1. Script Generation & Voiceover Creation

The process begins with creating a compelling voiceover script:

  • Script Creation: Write the script yourself or use AI tools like ChatGPT
  • Best Practices: Include detailed notes about the video topic in your prompt
  • Duration: Currently optimized for 4-5 minute videos
  • Voice Generation: Use Chatterbox TTS service with your own voice as reference audio

Screenshot of script generation interface showing AI-generated content with human editing capabilities

Technical Challenge: Chatterbox has a 40-second limit per generation, so I divide the script into smaller paragraphs that fit within this constraint.

2. Audio Processing & Transcription

Once the voiceover is generated, it needs to be refined and transcribed:

  • Audio Compilation: Edit out unnecessary noise and mistakes
  • Segmentation: Divide into 2-minute segments for optimal processing
  • Transcription: Use faster_whisper library for word-level and sentence-level timestamps

I'm using capcut to assemble the wav files generated by chatterbox, then I remove the noises, gaps and then cut them into max 2 minute chunks. This is somewhat manual to ensure quality control.
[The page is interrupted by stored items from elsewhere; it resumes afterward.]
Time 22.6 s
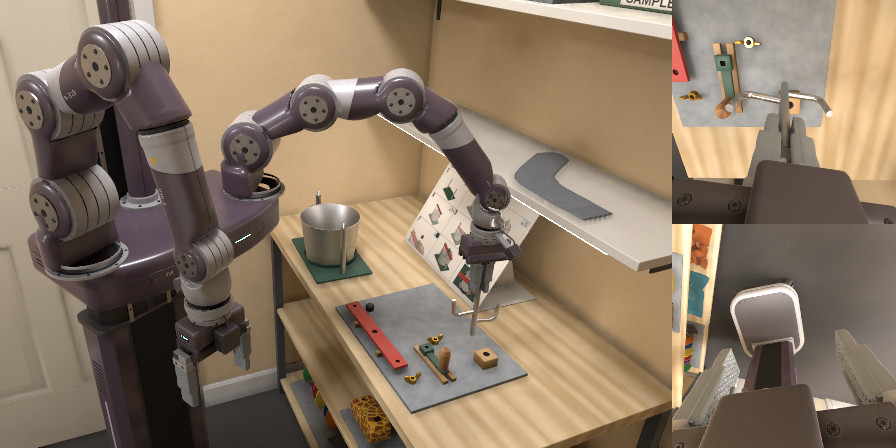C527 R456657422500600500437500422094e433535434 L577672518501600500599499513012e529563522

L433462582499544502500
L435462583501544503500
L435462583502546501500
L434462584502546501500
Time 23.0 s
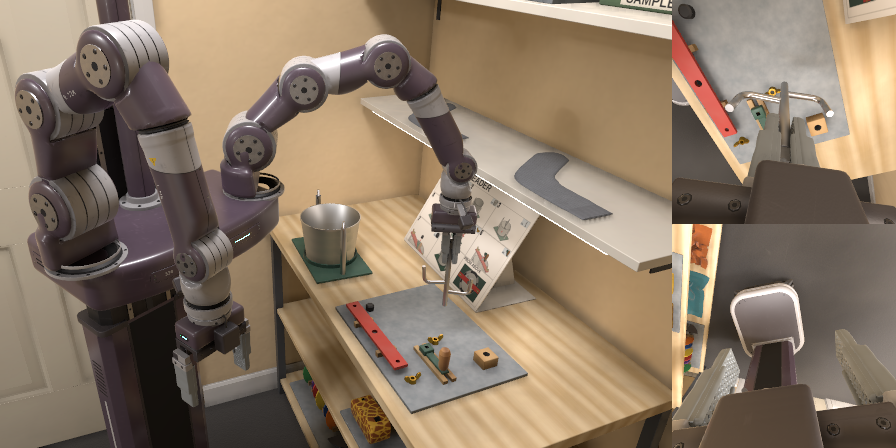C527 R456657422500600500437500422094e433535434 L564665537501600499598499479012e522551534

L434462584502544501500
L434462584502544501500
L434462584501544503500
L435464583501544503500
Audio waveform visualization showing the segmentation process and timestamp extraction

Custom Solution: I built my own sentence-level timestamp extractor because the default implementation sometimes cuts sentences in the middle, which breaks my shot list generation.
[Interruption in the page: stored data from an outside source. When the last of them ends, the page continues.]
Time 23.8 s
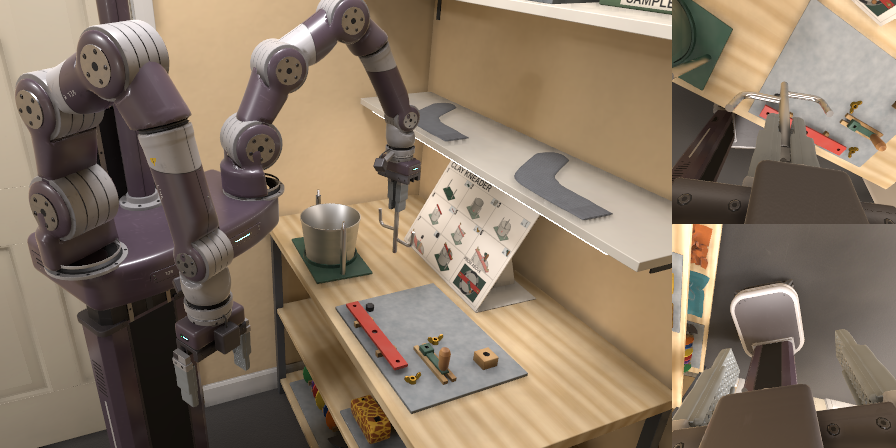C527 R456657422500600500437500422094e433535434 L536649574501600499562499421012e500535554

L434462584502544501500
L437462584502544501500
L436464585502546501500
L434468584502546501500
3. AI-Powered Shot List Generation

This is where the magic happens - using AI to plan the visual content:

  • Remotion Integration: Leverage the JavaScript framework's composition system
  • Available Shots: Query the /compositions endpoint to get available shot types
  • AI Planning: Send transcript + available compositions to Gemini AI
  • Structured Output: Receive JSON with sentence timing and composition data

I have a prompt craft api that pings the /compositions endpoint to get available compositons. it also has the voiceover files that it sends to the transcription endpoint, to get word level and sentence level timestamps. it then creates a prompt with the avalable composions some system prompt and also the transcription json.
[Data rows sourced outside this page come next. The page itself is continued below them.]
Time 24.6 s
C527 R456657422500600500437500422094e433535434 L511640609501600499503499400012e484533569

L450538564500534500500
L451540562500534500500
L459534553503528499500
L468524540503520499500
Screenshot of the shot list generation interface showing AI-generated visual planning

prompt.md file the api generates

4. Video Assembly & Rendering

The final step brings everything together:

  • MasterSequence Composition: Converts the JSON shot list into a timeline
  • Integrated Audio: No need for external NLE editors like Premiere Pro
  • Smart Transitions: Applied to only 50% of shots to avoid visual overload
  • Direct Rendering: Export final video from the Remotion timeline

Final video timeline showing the assembled shots with transitions and audio synchronization

Technical Implementation

The system processes 1-2 minute voiceover segments from a complete 4-6 minute script to generate accurate transcriptions. Each segment goes through:

  1. Whisper Transcription → Word/sentence timestamps
  2. Custom Sentence Extraction → Complete sentence boundaries
  3. Gemini AI Planning → Visual shot recommendations
  4. Remotion Rendering → Final video output

Here's a visual representation of the workflow:

Technical workflow diagram showing the data flow between different AI services

Key Benefits

  • Reduced Manual Work: Automates script-to-video pipeline
  • Consistent Quality: AI ensures proper timing and visual flow
  • Human Oversight: Maintains creative control and quality assurance
  • Scalable Process: Can handle multiple video projects efficiently

Future Improvements

  • Expand beyond 4-5 minute video limit tackling the context limit challenge of llms
  • Add more shot types / composotions for visual variety.
  • Multi shot sequence for sentences that need them
  • Automated image and video retreival and integration.

Conclusion

This semi-automated system represents a significant step toward more efficient video content creation. While AI handles the technical heavy lifting, human creativity and quality control remain essential for producing engaging content. The combination of modern AI tools with traditional video editing principles creates a powerful workflow that's both efficient and maintainable.

Have you experimented with AI-powered video creation? I'd love to hear about your experiences and any improvements you've discovered!